Griff in die Bezirkskasse

Der Streit um die Schulden von Marzahn-Hellersdorf zeigt immer deutlicher, dass die Diskussion um die Unterfinanzierung der Bezirke mit rigorosen Maßnahmen des Senats nicht zu beenden ist

von WALTRAUD SCHWAB

Je länger die politischen Auseinandersetzungen um die Schulden von Marzahn-Hellersdorf gehen, desto deutlicher wird, dass sich hinter dem ganzen Desaster ein Politikum verbirgt, dessen wahre Ursachen die Unterfinanzierung der Bezirke und deren haushälterische Abhängigkeit vom Land Berlin sind. Sobald die Haushaltszahlen für 2002 vorliegen, wird sich zeigen, dass bis auf Reinickendorf und Steglitz-Zehlendorf auch die anderen neun Bezirke voraussichtlich ein Defizit erwirtschaftet haben. Treptow-Köpenick soll nach ersten Erkenntnissen im Bereich freiwillige soziale Leistungen um 300 Prozent überzogen haben, Neukölln um fast 100 Prozent.

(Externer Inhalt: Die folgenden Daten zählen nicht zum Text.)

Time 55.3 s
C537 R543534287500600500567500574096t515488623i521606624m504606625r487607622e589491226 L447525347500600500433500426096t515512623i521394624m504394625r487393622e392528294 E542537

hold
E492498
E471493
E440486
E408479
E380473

Derzeitige Speerspitze der bezirklichen Verschuldung ist Marzahn-Hellersdorf. Dort wurde bis Ende 2002 ein Haushaltsdefizit von über 30 Millionen Euro erwirtschaftet. Allein im Bereich freiwillige soziale Leistungen, in den die Zuwendungen für freie Träger der Kinder- und Jugendarbeit fallen, wurde der Etat um 2 Millionen Euro überzogen. Dass sich solch ein Desaster anbahnen würde, ist schon seit längerem bekannt, wurde der Bezirk doch bereits letztes Jahr aufgefordert, ein Konsolidierungskonzept vorzulegen, das aber vom Hauptausschuss des Abgeordnetenhauses als unzureichend zurückgewiesen wurde.

Der Senat gibt den Bezirken vor, wie viel Geld ihnen zur Verfügung steht. Im Rahmen der Sparvorgaben wurden dabei jedoch seit 1996 erhebliche Kürzungen auf die untergeordneten Verwaltungseinheiten abgewälzt. Proteste der Bürgermeister zeitigten kaum Wirkung.

Die bezirkliche Unabhängigkeit erlaubt den 12 Berliner Kommunen eigentlich, autonom über das Geld zu verfügen. Sie können Mehrausgaben in einem Bereich durch Minderausgaben in einem anderen ausgleichen. Daran habe Marzahn-Hellersdorf sich nicht gehalten, heißt es in den Bezirken, und mit dem Defizit nun den Senat herausgefordert. Der hat die Haushaltshoheit an sich gezogen. Sarrazin habe sich zum Jugendstadtrat erklärt, sagte der Hellersdorfer Bezirksbürgermeister Uwe Klett (PDS).

Die Solidarität der anderen Bezirke mit Mahrzahn-Hellersdorf ist geteilt. So ist der Neuköllner Bürgermeister Heinz Buschkowsky der Meinung, Hellersdorf habe seine Hausaufgaben nicht gemacht, keinen Haushaltsplan aufgestellt und sich somit aus der Verantwortung gestohlen. Aus seiner Sicht muss man am konkreten Sachverhalt streiten und nicht zum Totalverweigerer werden. „Sparen, wo Sparpotenzial ist, ist ja nicht schlecht. In Hellersdorf brennt die Luft, aber in Neukölln brennt sie auch.“ Burkhard Kleinert (PDS) aus Pankow ist vor allem erbost über die überzogene Reaktion des Finanzsenators. Er glaubt, dass es darum geht, den Bezirken gegenüber ein Exempel zu statuieren. „Hellersdorf hat sich weit vorgewagt. Das Unbotmäßige wird nun abgestraft.“ Für Marlies Wanjura (CDU), Bürgermeisterin in Reinickendorf, spitzt der Konflikt vor allem die Unterfinanzierung der Bezirke zu. Offenbar falle es dem Senat bei der ganzen Spardiskussion leichter, immer erst in die Bezirkskasse zu greifen.